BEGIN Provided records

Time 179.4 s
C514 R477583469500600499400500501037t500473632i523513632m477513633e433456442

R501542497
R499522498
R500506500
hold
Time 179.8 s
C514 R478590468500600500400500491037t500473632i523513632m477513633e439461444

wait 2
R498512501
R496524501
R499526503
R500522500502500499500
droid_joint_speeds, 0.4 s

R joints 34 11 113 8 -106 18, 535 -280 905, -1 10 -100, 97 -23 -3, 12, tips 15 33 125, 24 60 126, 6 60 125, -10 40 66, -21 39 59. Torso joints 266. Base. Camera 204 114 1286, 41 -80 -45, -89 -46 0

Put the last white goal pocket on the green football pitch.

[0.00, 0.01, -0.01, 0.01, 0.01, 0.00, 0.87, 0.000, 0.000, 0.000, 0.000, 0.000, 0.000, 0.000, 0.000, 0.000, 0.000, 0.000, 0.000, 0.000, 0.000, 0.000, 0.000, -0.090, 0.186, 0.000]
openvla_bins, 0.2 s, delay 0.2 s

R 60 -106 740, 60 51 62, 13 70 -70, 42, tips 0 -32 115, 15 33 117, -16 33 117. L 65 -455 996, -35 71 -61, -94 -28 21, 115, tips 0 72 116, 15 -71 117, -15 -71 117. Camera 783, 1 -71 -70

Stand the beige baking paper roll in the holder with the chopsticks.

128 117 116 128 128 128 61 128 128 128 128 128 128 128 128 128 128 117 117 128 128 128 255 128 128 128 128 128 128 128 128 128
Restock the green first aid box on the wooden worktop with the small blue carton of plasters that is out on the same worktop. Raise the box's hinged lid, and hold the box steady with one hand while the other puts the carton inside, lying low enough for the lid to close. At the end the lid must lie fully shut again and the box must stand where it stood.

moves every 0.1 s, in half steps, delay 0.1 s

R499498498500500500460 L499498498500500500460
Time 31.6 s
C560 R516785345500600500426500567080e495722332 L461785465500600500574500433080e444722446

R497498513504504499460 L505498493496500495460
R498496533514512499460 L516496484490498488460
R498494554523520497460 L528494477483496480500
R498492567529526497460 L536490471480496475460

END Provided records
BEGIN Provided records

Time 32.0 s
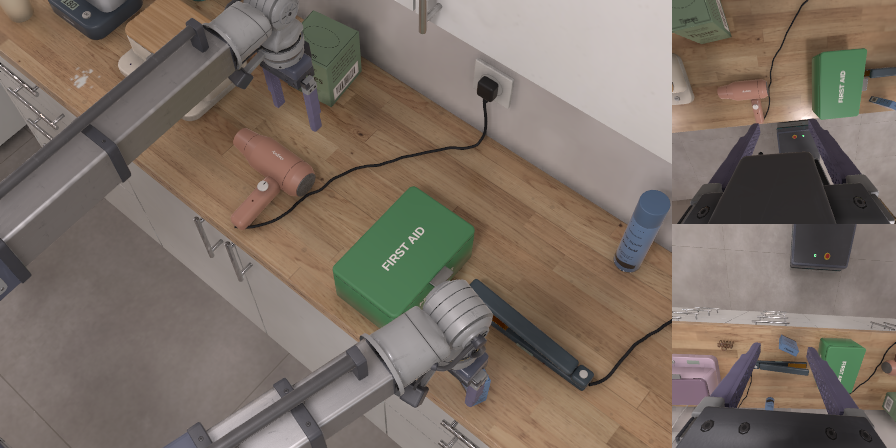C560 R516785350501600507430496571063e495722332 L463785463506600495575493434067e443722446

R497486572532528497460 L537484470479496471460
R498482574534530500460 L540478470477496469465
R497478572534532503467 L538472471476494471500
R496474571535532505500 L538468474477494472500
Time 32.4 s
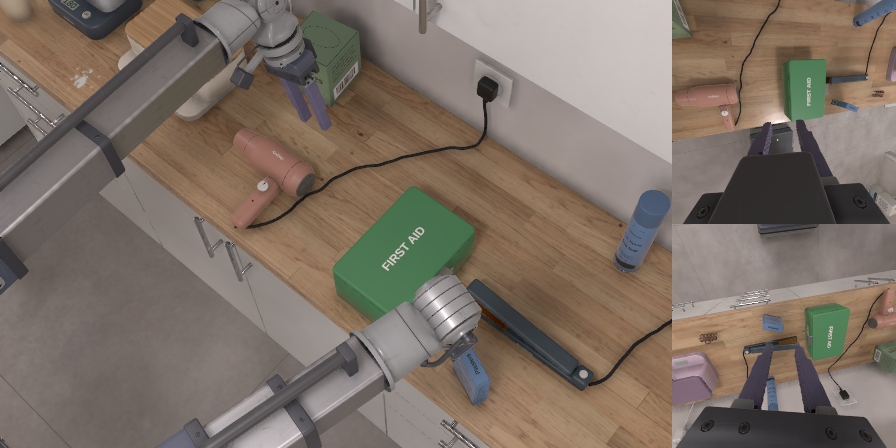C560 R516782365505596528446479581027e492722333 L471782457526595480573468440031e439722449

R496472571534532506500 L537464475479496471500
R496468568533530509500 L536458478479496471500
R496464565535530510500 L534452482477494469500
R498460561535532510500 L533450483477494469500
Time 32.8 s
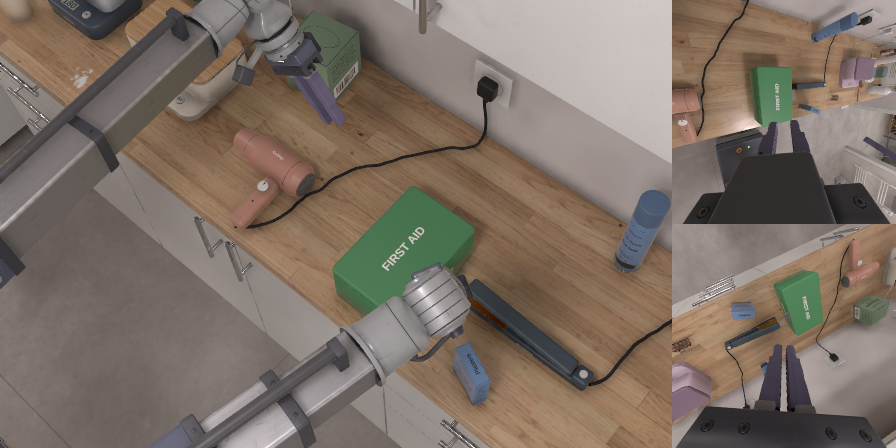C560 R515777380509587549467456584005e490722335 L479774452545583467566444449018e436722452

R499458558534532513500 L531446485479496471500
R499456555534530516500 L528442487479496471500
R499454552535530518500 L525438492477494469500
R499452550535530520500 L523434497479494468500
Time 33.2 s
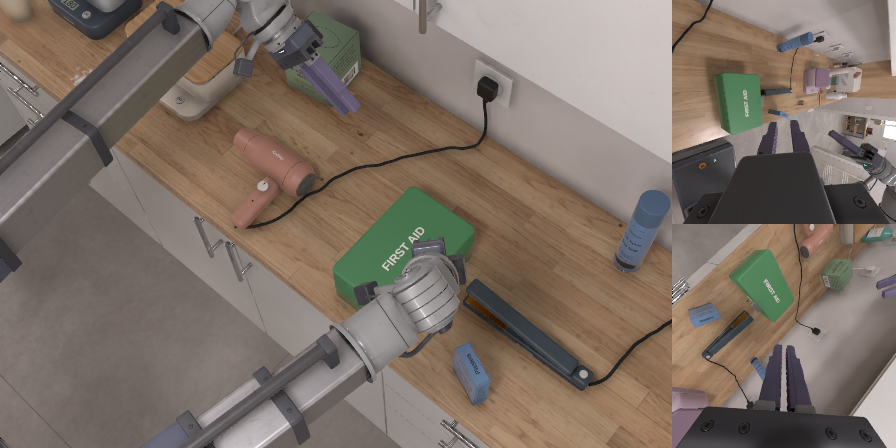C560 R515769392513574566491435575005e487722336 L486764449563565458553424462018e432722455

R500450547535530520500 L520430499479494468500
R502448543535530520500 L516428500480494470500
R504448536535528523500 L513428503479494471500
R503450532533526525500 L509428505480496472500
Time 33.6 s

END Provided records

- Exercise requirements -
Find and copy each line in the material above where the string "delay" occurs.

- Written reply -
openvla_bins, 0.2 s, delay 0.2 s
moves every 0.1 s, in half steps, delay 0.1 s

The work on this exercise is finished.